Peut-être pouvez-vous essayer de trouver un nouveau logement dans un endroit où la pollution ne sévit pas comme ici avant de prendre la décision de quitter l’Inde?
En effet, on y pense. Maintenant, pour ce qui est de Bangalore, on sait que peu importe l’endroit un nouveau chantier, des poubelles qui brûlent, ça peut arriver partout. Quand au reste des métropoles indiennes, elles sont toutes plus polluées que Bangalore… Reste la campagne, et encore avec cette habitude de brûler ses déchets à ciel ouvert.
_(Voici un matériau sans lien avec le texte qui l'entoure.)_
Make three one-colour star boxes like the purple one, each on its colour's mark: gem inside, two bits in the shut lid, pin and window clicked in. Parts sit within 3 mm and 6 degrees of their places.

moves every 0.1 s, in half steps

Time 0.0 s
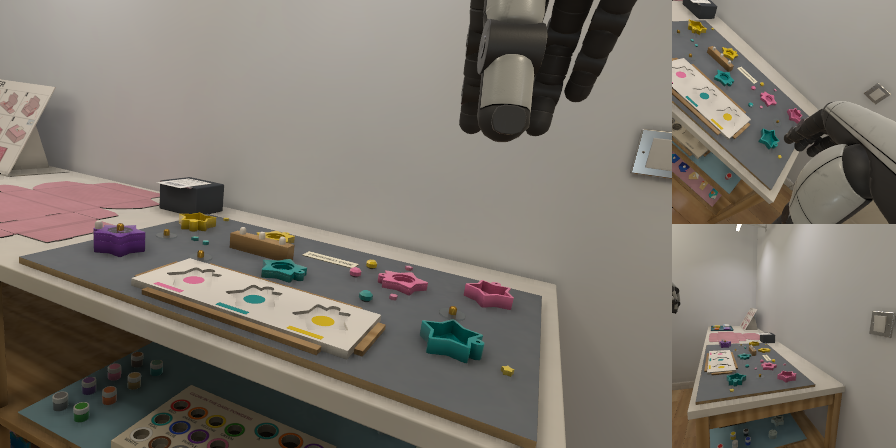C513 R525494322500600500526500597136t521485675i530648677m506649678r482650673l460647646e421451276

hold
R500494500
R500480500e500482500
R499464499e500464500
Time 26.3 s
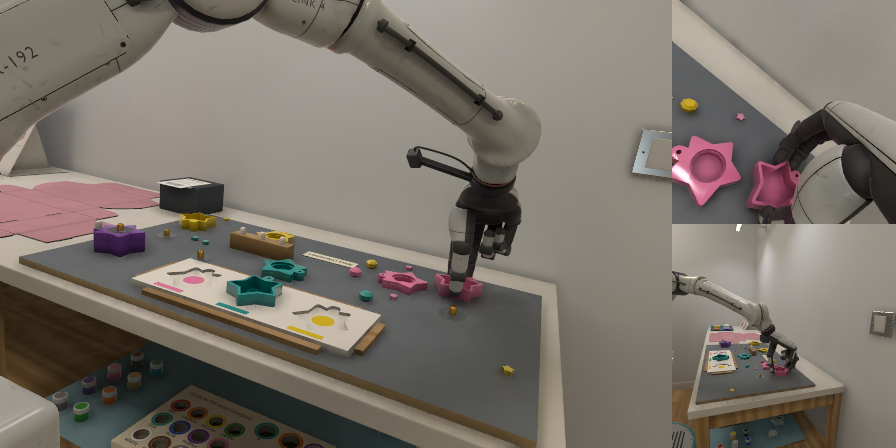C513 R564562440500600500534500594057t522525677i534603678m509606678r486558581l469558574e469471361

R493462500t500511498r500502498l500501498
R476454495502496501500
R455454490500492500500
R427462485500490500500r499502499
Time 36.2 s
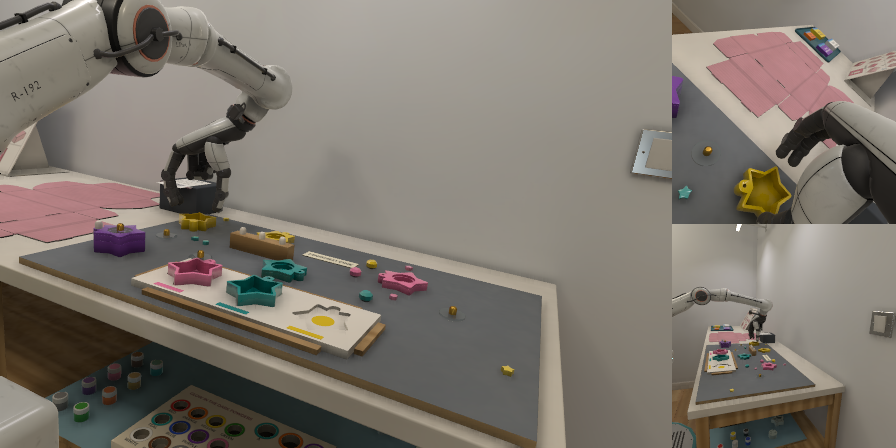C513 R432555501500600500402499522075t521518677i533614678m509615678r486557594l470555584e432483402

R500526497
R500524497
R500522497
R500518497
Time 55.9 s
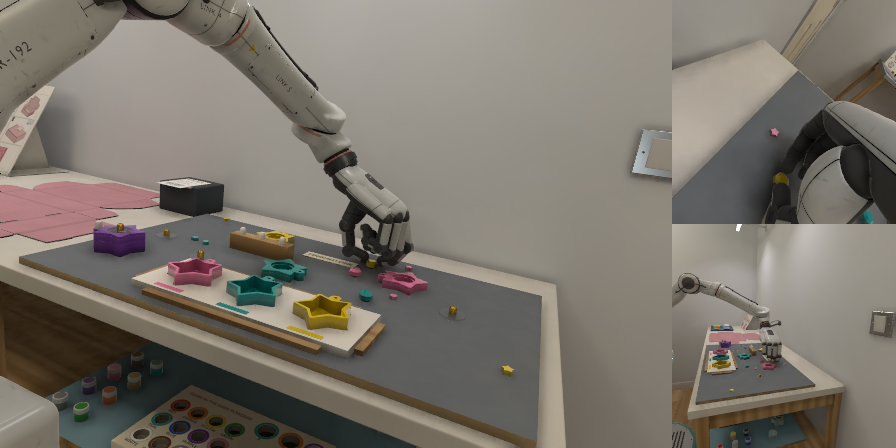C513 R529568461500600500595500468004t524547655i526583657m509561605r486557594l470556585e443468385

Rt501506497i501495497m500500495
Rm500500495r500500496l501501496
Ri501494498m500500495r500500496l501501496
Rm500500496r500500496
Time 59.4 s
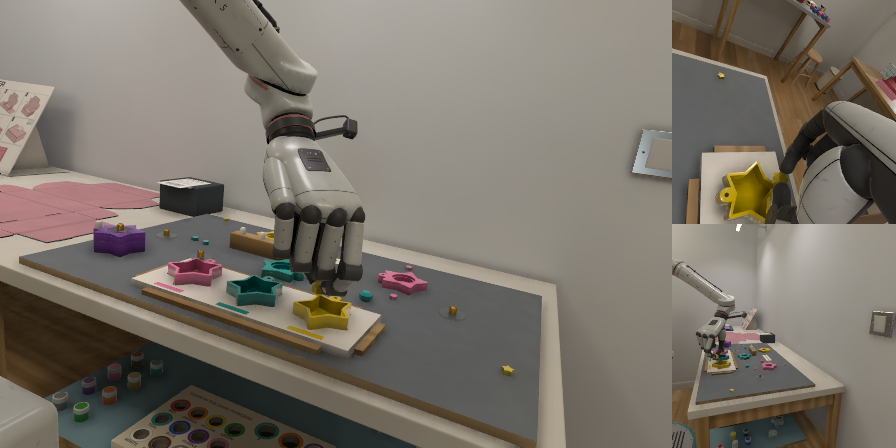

Bref, on va étudier les différentes solutions et mieux se renseigner sur ces problèmes qui ne touchent de toutes façons pas que l’Inde.
Consternée mais pas étonnée
J ai connu Pekin où circulaient une myriade de vélos , quelques voitures ici ou là …….depuis quelques années il y est dangereux de circuler à vélo et les pekinois ne sortent plus sans masque .C est l avenir qui semble se dessiner pour toutes ces mégapoles si on laisse la situation évoluer sans prendre conscience de notre responsabilité
Il va falloir changer ses habitudes par forcément au détriment de notre confort d ailleurs: manger mieux , marcher , courir faire du vélo …tout cela va dans le sens d une meilleure santé pour soi et les autres
En effet, c’est tout le développement actuel qui est remis en cause et c’est certainement une bonne chose pour l’avenir. Maintenant ça va prendre du temps pour qu’il y ait une prise de conscience générale, surtout dans les pays en développement qui accèdent tout juste aux « charmes » de la société de consommation. Enfin, le changement commence par soi-même.